To prove that one wants to show that there the canonical curve is not injective.
For a genus 2 compact Riemann surface the canonical map is a map to $\mathbb{P}^1$ (which is genus 0) which if were injective then something absurd would have to happen. But what?
One possibile way I can think of the argument is if the canonical map were holomorphic then one could say that this map is surjective – since continuous image of a compact surface is compact and hence its closed in $\mathbb{P}^1$ and but its also open by being the image of a holomorphic map and hence by the connectedness of $\mathbb{P}^1$ it is surjective. So the canonical map for genus 2 Riemann surface would be a bijective holomorphism and which would in turn imply that topologically we have a homeomorphism from genus 2 to genus 0 and which is impossible. Hence proved by reductio absurdum. But I am not at all sure of the above argument!

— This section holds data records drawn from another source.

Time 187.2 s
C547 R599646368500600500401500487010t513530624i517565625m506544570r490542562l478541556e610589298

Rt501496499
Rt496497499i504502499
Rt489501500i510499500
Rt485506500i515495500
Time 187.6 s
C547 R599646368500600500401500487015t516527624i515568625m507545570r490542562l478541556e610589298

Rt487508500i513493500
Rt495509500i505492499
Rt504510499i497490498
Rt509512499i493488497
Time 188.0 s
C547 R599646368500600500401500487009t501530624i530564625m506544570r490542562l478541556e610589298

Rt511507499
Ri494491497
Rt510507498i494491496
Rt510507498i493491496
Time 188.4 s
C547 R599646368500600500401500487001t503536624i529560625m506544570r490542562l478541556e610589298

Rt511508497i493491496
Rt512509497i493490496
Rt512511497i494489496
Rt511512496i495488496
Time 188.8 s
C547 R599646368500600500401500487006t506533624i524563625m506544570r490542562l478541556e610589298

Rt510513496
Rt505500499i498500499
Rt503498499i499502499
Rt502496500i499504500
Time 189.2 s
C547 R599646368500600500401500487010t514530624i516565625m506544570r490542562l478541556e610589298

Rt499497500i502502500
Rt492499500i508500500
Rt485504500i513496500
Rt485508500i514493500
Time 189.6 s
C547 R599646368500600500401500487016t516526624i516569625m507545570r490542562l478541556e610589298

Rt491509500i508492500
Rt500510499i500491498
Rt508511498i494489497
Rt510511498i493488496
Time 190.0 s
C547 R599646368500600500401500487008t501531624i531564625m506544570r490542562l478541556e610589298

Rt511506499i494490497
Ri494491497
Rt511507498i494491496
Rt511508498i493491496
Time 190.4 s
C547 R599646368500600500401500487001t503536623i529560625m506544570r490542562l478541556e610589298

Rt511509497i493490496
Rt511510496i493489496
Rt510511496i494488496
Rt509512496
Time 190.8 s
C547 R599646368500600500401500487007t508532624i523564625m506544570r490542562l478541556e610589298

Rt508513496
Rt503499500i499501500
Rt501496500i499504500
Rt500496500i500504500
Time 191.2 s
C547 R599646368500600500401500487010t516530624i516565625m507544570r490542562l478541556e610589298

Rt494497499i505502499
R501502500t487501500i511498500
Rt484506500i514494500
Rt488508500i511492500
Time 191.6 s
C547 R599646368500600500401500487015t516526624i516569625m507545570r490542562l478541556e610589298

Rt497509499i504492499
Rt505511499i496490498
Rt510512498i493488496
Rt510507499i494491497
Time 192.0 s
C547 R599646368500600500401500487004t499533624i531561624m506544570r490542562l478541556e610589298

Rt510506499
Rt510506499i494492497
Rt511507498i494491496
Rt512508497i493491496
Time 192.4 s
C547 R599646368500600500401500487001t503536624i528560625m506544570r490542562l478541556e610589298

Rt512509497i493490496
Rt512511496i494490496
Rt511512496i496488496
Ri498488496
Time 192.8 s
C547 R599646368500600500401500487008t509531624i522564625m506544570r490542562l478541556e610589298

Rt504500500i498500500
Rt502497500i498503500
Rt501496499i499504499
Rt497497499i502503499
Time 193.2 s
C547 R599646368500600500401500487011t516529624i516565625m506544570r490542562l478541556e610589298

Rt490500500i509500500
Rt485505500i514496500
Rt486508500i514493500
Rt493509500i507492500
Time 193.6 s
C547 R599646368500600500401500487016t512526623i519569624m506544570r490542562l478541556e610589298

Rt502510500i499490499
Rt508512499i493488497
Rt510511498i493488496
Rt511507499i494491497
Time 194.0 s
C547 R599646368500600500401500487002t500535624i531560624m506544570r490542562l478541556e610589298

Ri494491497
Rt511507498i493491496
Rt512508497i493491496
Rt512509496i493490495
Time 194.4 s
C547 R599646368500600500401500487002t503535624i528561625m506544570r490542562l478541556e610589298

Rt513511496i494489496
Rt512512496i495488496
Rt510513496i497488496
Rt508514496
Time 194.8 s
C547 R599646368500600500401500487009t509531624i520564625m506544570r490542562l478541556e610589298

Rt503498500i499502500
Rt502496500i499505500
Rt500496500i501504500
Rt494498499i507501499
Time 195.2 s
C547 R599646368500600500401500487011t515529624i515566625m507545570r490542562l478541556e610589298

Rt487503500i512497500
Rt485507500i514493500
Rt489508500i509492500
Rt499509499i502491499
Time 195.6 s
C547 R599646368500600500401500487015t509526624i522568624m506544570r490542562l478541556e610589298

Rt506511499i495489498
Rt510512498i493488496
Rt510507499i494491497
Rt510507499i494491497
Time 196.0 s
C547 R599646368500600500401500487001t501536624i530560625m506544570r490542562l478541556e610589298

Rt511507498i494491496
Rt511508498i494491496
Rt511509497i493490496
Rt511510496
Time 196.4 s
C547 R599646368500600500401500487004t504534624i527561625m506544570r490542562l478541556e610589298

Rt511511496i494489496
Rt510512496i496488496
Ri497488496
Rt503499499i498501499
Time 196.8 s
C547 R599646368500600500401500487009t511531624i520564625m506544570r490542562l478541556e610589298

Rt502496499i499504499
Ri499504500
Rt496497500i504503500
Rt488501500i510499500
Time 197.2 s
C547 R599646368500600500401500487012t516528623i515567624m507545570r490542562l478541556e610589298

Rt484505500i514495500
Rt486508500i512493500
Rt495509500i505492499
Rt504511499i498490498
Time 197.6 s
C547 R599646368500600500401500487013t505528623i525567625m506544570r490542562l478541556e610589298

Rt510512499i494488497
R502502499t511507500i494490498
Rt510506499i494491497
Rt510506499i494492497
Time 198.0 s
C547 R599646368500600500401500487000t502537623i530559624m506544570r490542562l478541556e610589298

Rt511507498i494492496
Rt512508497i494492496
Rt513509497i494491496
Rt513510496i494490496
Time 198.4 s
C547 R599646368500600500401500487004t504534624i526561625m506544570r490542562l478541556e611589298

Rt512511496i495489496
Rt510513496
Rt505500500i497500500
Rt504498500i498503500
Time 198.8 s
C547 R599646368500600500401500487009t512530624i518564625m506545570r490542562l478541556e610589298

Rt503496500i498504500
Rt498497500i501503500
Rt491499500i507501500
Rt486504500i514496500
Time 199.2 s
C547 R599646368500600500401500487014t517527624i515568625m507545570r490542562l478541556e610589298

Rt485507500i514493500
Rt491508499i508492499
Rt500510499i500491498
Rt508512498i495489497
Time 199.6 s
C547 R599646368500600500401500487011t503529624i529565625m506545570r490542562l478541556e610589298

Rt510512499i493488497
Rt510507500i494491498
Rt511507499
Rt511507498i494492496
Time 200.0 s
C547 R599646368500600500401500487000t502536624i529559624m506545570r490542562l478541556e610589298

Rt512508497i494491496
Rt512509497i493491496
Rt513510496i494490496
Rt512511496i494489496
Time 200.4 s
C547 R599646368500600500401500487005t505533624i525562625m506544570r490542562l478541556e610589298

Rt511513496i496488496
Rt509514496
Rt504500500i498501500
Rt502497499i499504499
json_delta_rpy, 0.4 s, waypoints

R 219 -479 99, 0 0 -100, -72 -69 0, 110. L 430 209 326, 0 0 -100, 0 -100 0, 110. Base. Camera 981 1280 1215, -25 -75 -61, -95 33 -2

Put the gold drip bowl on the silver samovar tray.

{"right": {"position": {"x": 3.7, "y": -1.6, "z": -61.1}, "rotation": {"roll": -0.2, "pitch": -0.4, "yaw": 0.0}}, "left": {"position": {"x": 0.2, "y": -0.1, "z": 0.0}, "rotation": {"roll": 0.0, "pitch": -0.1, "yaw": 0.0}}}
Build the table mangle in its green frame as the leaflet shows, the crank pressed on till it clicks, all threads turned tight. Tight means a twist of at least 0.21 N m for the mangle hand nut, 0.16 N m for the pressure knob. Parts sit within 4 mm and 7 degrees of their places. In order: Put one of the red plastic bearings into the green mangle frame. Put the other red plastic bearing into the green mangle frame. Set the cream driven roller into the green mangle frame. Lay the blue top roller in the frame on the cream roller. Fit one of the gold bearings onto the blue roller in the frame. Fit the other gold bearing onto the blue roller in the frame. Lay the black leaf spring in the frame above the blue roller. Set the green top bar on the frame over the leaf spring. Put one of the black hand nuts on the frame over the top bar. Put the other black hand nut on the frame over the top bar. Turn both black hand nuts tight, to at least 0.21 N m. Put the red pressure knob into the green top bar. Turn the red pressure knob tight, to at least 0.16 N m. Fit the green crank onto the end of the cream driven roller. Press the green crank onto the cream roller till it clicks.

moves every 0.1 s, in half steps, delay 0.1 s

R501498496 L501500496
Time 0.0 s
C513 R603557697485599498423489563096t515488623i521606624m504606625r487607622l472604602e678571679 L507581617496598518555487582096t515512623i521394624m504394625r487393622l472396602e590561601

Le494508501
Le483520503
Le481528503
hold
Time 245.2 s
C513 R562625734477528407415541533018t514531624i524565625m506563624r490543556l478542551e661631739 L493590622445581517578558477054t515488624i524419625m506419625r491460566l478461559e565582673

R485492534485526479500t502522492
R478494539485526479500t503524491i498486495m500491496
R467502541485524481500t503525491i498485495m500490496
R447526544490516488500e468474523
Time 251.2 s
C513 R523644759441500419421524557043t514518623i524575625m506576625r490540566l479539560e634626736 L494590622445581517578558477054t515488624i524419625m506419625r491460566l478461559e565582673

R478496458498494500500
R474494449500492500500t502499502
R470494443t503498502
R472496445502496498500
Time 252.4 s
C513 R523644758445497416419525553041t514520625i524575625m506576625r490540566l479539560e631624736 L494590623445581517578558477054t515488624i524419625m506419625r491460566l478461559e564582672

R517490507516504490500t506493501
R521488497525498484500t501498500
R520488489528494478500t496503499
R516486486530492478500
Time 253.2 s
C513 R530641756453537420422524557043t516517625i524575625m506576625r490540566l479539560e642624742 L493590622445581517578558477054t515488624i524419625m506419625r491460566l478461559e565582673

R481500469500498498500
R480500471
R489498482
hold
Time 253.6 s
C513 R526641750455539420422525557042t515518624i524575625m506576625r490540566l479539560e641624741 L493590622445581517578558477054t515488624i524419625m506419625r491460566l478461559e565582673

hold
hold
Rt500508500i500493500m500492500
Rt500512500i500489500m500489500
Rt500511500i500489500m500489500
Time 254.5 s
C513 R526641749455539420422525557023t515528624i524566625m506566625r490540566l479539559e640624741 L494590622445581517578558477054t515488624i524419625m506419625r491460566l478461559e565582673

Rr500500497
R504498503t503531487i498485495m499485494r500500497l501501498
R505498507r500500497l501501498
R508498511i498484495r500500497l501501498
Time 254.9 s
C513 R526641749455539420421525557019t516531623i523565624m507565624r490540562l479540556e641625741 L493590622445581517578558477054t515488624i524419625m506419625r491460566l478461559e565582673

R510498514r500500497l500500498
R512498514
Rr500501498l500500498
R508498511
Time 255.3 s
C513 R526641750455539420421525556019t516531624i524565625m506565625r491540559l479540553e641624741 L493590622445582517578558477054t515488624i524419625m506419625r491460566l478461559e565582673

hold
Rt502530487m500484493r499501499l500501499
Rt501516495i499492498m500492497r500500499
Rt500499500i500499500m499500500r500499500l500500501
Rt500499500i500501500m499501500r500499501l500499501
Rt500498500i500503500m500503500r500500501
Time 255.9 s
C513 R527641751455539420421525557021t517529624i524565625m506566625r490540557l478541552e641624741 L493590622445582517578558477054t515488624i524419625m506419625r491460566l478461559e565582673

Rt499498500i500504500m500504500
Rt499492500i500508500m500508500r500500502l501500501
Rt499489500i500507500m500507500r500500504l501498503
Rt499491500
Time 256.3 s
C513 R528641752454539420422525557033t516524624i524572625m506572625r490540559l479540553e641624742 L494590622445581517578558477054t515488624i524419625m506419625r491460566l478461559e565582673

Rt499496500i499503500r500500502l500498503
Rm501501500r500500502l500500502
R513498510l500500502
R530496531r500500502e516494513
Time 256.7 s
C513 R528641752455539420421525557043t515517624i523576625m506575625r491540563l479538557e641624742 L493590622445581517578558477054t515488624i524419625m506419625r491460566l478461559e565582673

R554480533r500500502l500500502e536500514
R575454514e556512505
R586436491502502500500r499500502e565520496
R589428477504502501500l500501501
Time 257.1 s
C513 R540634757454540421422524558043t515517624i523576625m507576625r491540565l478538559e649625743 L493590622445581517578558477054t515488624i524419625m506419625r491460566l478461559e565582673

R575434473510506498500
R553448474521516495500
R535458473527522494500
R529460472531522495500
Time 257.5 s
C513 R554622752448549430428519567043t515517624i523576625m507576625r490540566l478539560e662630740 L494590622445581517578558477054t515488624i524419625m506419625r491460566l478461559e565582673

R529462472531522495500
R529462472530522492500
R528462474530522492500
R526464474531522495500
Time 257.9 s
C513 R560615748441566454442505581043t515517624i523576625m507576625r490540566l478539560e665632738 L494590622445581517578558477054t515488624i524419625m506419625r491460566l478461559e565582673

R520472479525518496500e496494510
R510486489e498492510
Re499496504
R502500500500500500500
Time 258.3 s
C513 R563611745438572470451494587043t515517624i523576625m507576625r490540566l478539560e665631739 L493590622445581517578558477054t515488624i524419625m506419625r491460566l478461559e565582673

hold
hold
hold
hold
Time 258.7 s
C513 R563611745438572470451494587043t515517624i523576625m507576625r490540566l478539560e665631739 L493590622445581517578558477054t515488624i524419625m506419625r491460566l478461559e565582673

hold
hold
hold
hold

4 One knows how the canonical map for hyperelliptic Riemann surfaces factors (as stated in question 2) and one also knows as to how they occur as normalizations of the algebraic curve $\{y^2 – \prod _{1}^{2g+2} (x-a_i) = 0\} U [0,0,1]$ (as a subset of $\mathbb{P}^2$) (..where the $a_i$ are distinct complex numbers..)
From the above two facts how does it follow that if all these $a_i$ are permuted or affected by some $SL(2,\mathbb{Z})$ then the compact Riemann surface up there doesn't change?
Best Answer
Is false. There may be one or two preimages of the point at infinity. If your compact Riemann surface is written in affine coordinates as $y^2 = f(x)$, then the point at $\infty$ is a branch point if and only if $\deg f$ is odd.
The canonical map is ALWAYS holomorphic. This is clear from its definition.
Your argument is good.
First a nitpick: the point at infinity has coordinates $[0:1:0]$. If I understand you correctly, you wonder why you get an isomorphic curve when you permute the $a_i$ or act on them by an element $f$ of $\rm{SL}(2,\bf{Z})$. This is clear if you write down the two subsets of $\mathbf P^2$ that you get: you can then also write down an isomorphism in coordinates. If you permute the $a_i$, you get the same equation back and no isomorphism is needed.
If you move the $a_i$ around by an automorphism $f$ of $\mathbf P^1$ you have to be slightly careful, since in particular your $a_i$ might be moved off to infinity. But rationally you can write $$ x \mapsto \frac{ax+by}{cx+dy} \qquad y \mapsto \frac{y}{(cx+d)^{g+1}}$$ where $g$ is the genus of your curve, for the isomorphism. Verify this!